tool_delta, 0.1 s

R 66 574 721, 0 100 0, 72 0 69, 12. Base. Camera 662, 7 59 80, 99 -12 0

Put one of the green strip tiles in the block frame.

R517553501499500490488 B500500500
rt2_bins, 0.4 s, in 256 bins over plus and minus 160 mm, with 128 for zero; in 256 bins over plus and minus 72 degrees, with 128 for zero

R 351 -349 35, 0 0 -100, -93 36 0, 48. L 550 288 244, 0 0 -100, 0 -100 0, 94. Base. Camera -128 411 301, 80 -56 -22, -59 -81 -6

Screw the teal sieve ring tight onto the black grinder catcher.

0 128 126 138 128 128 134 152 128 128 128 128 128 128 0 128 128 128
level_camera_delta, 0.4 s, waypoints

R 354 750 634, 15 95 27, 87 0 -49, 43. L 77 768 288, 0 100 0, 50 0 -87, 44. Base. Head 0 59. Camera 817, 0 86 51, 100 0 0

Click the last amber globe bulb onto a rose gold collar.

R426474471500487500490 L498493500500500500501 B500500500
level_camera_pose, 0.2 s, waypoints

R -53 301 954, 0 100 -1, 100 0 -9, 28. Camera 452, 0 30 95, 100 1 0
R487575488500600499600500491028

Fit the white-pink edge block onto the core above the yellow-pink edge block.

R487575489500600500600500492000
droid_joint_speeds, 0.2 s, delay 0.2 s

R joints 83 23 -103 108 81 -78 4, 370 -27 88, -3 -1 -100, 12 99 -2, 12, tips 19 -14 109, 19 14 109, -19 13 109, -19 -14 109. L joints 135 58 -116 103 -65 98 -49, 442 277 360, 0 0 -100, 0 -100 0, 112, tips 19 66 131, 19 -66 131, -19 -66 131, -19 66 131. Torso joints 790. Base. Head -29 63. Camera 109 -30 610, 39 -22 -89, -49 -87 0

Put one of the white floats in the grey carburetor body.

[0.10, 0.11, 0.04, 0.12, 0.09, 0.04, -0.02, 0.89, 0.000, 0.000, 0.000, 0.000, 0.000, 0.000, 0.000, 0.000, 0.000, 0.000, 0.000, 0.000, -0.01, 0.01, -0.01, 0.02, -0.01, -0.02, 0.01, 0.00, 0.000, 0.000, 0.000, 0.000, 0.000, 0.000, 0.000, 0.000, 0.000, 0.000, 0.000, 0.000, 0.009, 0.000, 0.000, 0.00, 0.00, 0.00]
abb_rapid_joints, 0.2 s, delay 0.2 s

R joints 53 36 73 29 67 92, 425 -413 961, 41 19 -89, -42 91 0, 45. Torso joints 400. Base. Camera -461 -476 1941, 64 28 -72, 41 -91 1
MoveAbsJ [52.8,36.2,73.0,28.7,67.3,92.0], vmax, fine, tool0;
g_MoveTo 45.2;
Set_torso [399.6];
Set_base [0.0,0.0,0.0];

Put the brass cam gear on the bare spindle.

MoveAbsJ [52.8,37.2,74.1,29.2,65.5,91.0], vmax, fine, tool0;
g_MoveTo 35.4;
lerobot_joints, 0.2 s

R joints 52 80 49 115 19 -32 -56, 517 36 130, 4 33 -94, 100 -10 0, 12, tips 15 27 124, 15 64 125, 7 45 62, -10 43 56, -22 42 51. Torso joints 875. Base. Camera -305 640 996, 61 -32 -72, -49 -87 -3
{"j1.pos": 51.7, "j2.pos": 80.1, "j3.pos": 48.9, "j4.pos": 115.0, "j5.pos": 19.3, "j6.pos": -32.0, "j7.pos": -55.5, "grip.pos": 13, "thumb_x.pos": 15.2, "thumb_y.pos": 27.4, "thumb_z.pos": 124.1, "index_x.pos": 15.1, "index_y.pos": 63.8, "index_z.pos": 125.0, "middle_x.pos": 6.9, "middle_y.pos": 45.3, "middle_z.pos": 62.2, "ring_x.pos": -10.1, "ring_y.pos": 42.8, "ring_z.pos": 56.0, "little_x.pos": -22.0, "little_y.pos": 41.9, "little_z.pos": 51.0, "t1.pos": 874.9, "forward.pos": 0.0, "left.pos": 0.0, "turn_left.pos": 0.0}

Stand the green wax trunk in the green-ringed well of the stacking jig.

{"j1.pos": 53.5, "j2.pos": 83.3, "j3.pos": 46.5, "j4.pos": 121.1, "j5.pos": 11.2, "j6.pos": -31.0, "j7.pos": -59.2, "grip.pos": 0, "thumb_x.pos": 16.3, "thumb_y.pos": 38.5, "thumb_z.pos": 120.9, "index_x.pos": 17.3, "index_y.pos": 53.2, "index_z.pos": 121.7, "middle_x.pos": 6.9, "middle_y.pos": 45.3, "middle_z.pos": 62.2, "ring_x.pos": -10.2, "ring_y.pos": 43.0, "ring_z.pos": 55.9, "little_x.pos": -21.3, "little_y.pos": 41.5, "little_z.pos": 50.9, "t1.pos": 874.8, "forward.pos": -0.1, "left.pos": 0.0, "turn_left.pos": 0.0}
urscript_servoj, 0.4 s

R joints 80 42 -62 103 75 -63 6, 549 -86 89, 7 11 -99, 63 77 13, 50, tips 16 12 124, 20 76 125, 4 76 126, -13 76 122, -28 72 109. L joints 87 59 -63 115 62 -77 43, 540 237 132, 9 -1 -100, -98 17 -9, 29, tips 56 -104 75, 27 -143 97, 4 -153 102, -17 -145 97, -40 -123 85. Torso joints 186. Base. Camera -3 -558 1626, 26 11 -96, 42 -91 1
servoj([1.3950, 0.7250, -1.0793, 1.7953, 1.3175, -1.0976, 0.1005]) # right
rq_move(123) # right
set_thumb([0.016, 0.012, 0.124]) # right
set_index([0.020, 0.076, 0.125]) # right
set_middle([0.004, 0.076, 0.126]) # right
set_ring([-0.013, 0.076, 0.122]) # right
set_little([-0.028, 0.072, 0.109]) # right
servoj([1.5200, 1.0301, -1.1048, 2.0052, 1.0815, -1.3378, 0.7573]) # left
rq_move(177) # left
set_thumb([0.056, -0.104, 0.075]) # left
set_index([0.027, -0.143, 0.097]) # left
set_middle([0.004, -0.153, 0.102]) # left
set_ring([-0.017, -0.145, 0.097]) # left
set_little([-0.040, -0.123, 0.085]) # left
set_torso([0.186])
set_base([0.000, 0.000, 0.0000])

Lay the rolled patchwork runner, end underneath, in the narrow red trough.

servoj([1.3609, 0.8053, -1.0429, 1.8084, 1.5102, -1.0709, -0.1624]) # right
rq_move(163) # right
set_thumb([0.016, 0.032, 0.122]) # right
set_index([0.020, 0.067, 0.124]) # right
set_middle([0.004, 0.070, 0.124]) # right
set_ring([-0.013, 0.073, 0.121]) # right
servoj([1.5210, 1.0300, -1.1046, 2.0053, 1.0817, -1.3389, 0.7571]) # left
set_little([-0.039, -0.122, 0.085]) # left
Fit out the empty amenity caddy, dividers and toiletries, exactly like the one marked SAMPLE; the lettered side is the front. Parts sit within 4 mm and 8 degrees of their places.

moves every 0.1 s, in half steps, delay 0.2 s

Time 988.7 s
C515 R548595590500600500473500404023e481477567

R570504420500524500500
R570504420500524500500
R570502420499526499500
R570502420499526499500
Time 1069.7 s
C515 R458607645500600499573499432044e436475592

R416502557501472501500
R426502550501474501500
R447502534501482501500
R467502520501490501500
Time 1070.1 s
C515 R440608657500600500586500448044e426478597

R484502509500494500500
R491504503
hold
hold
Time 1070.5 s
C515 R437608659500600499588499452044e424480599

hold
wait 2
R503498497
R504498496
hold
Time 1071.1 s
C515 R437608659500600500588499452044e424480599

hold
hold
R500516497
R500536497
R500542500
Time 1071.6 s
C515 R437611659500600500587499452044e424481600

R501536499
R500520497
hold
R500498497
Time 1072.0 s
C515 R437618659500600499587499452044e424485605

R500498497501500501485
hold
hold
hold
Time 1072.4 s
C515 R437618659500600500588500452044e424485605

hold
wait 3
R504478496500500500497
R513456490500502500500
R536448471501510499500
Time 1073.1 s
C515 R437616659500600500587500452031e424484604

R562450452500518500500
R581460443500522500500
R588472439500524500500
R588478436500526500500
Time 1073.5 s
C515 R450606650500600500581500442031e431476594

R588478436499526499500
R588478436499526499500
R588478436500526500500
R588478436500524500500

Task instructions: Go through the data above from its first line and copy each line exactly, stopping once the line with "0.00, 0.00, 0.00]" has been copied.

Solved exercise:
tool_delta, 0.1 s

R 66 574 721, 0 100 0, 72 0 69, 12. Base. Camera 662, 7 59 80, 99 -12 0

Put one of the green strip tiles in the block frame.

R517553501499500490488 B500500500
rt2_bins, 0.4 s, in 256 bins over plus and minus 160 mm, with 128 for zero; in 256 bins over plus and minus 72 degrees, with 128 for zero

R 351 -349 35, 0 0 -100, -93 36 0, 48. L 550 288 244, 0 0 -100, 0 -100 0, 94. Base. Camera -128 411 301, 80 -56 -22, -59 -81 -6

Screw the teal sieve ring tight onto the black grinder catcher.

0 128 126 138 128 128 134 152 128 128 128 128 128 128 0 128 128 128
level_camera_delta, 0.4 s, waypoints

R 354 750 634, 15 95 27, 87 0 -49, 43. L 77 768 288, 0 100 0, 50 0 -87, 44. Base. Head 0 59. Camera 817, 0 86 51, 100 0 0

Click the last amber globe bulb onto a rose gold collar.

R426474471500487500490 L498493500500500500501 B500500500
level_camera_pose, 0.2 s, waypoints

R -53 301 954, 0 100 -1, 100 0 -9, 28. Camera 452, 0 30 95, 100 1 0
R487575488500600499600500491028

Fit the white-pink edge block onto the core above the yellow-pink edge block.

R487575489500600500600500492000
droid_joint_speeds, 0.2 s, delay 0.2 s

R joints 83 23 -103 108 81 -78 4, 370 -27 88, -3 -1 -100, 12 99 -2, 12, tips 19 -14 109, 19 14 109, -19 13 109, -19 -14 109. L joints 135 58 -116 103 -65 98 -49, 442 277 360, 0 0 -100, 0 -100 0, 112, tips 19 66 131, 19 -66 131, -19 -66 131, -19 66 131. Torso joints 790. Base. Head -29 63. Camera 109 -30 610, 39 -22 -89, -49 -87 0

Put one of the white floats in the grey carburetor body.

[0.10, 0.11, 0.04, 0.12, 0.09, 0.04, -0.02, 0.89, 0.000, 0.000, 0.000, 0.000, 0.000, 0.000, 0.000, 0.000, 0.000, 0.000, 0.000, 0.000, -0.01, 0.01, -0.01, 0.02, -0.01, -0.02, 0.01, 0.00, 0.000, 0.000, 0.000, 0.000, 0.000, 0.000, 0.000, 0.000, 0.000, 0.000, 0.000, 0.000, 0.009, 0.000, 0.000, 0.00, 0.00, 0.00]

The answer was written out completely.